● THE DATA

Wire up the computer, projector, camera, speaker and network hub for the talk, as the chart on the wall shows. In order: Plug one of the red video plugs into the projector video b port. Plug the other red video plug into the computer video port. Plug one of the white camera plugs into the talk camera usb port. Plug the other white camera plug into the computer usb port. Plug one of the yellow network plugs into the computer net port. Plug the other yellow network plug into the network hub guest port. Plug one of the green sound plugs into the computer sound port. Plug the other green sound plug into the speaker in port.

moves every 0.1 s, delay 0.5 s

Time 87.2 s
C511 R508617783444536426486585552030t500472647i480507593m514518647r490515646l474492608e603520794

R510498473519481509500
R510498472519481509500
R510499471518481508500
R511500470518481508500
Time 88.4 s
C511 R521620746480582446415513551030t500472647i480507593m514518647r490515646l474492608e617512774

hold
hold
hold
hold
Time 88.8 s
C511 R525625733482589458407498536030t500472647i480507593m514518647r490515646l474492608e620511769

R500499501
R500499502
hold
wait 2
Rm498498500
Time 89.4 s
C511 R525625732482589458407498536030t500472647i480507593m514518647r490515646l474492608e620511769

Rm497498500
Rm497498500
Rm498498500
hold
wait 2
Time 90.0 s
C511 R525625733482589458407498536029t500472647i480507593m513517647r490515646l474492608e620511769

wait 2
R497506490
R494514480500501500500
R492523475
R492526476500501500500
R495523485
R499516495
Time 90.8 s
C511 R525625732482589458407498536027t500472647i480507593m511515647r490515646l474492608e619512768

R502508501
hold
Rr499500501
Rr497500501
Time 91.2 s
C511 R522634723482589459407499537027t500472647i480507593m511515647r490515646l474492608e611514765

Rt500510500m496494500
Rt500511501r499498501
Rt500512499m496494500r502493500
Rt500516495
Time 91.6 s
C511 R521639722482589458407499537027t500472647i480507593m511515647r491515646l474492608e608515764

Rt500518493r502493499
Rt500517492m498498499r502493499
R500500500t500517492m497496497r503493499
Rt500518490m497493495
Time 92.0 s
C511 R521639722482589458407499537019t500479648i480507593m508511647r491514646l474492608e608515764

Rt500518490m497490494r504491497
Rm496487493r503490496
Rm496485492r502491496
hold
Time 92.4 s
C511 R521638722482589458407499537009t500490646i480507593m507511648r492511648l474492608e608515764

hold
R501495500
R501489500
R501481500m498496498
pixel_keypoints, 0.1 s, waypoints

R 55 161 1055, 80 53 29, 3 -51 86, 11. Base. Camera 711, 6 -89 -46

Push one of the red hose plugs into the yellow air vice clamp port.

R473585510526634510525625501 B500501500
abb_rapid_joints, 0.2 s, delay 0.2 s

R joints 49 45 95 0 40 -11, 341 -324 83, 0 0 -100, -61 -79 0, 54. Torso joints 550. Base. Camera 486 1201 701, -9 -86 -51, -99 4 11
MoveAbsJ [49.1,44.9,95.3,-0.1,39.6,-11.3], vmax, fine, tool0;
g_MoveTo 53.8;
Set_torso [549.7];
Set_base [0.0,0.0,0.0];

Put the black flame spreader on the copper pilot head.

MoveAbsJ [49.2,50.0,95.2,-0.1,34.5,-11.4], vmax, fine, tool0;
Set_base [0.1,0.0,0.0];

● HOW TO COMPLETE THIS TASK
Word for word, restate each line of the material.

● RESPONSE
Wire up the computer, projector, camera, speaker and network hub for the talk, as the chart on the wall shows. In order: Plug one of the red video plugs into the projector video b port. Plug the other red video plug into the computer video port. Plug one of the white camera plugs into the talk camera usb port. Plug the other white camera plug into the computer usb port. Plug one of the yellow network plugs into the computer net port. Plug the other yellow network plug into the network hub guest port. Plug one of the green sound plugs into the computer sound port. Plug the other green sound plug into the speaker in port.

moves every 0.1 s, delay 0.5 s

Time 87.2 s
C511 R508617783444536426486585552030t500472647i480507593m514518647r490515646l474492608e603520794

R510498473519481509500
R510498472519481509500
R510499471518481508500
R511500470518481508500
Time 88.4 s
C511 R521620746480582446415513551030t500472647i480507593m514518647r490515646l474492608e617512774

hold
hold
hold
hold
Time 88.8 s
C511 R525625733482589458407498536030t500472647i480507593m514518647r490515646l474492608e620511769

R500499501
R500499502
hold
wait 2
Rm498498500
Time 89.4 s
C511 R525625732482589458407498536030t500472647i480507593m514518647r490515646l474492608e620511769

Rm497498500
Rm497498500
Rm498498500
hold
wait 2
Time 90.0 s
C511 R525625733482589458407498536029t500472647i480507593m513517647r490515646l474492608e620511769

wait 2
R497506490
R494514480500501500500
R492523475
R492526476500501500500
R495523485
R499516495
Time 90.8 s
C511 R525625732482589458407498536027t500472647i480507593m511515647r490515646l474492608e619512768

R502508501
hold
Rr499500501
Rr497500501
Time 91.2 s
C511 R522634723482589459407499537027t500472647i480507593m511515647r490515646l474492608e611514765

Rt500510500m496494500
Rt500511501r499498501
Rt500512499m496494500r502493500
Rt500516495
Time 91.6 s
C511 R521639722482589458407499537027t500472647i480507593m511515647r491515646l474492608e608515764

Rt500518493r502493499
Rt500517492m498498499r502493499
R500500500t500517492m497496497r503493499
Rt500518490m497493495
Time 92.0 s
C511 R521639722482589458407499537019t500479648i480507593m508511647r491514646l474492608e608515764

Rt500518490m497490494r504491497
Rm496487493r503490496
Rm496485492r502491496
hold
Time 92.4 s
C511 R521638722482589458407499537009t500490646i480507593m507511648r492511648l474492608e608515764

hold
R501495500
R501489500
R501481500m498496498
pixel_keypoints, 0.1 s, waypoints

R 55 161 1055, 80 53 29, 3 -51 86, 11. Base. Camera 711, 6 -89 -46

Push one of the red hose plugs into the yellow air vice clamp port.

R473585510526634510525625501 B500501500
abb_rapid_joints, 0.2 s, delay 0.2 s

R joints 49 45 95 0 40 -11, 341 -324 83, 0 0 -100, -61 -79 0, 54. Torso joints 550. Base. Camera 486 1201 701, -9 -86 -51, -99 4 11
MoveAbsJ [49.1,44.9,95.3,-0.1,39.6,-11.3], vmax, fine, tool0;
g_MoveTo 53.8;
Set_torso [549.7];
Set_base [0.0,0.0,0.0];

Put the black flame spreader on the copper pilot head.

MoveAbsJ [49.2,50.0,95.2,-0.1,34.5,-11.4], vmax, fine, tool0;
Set_base [0.1,0.0,0.0];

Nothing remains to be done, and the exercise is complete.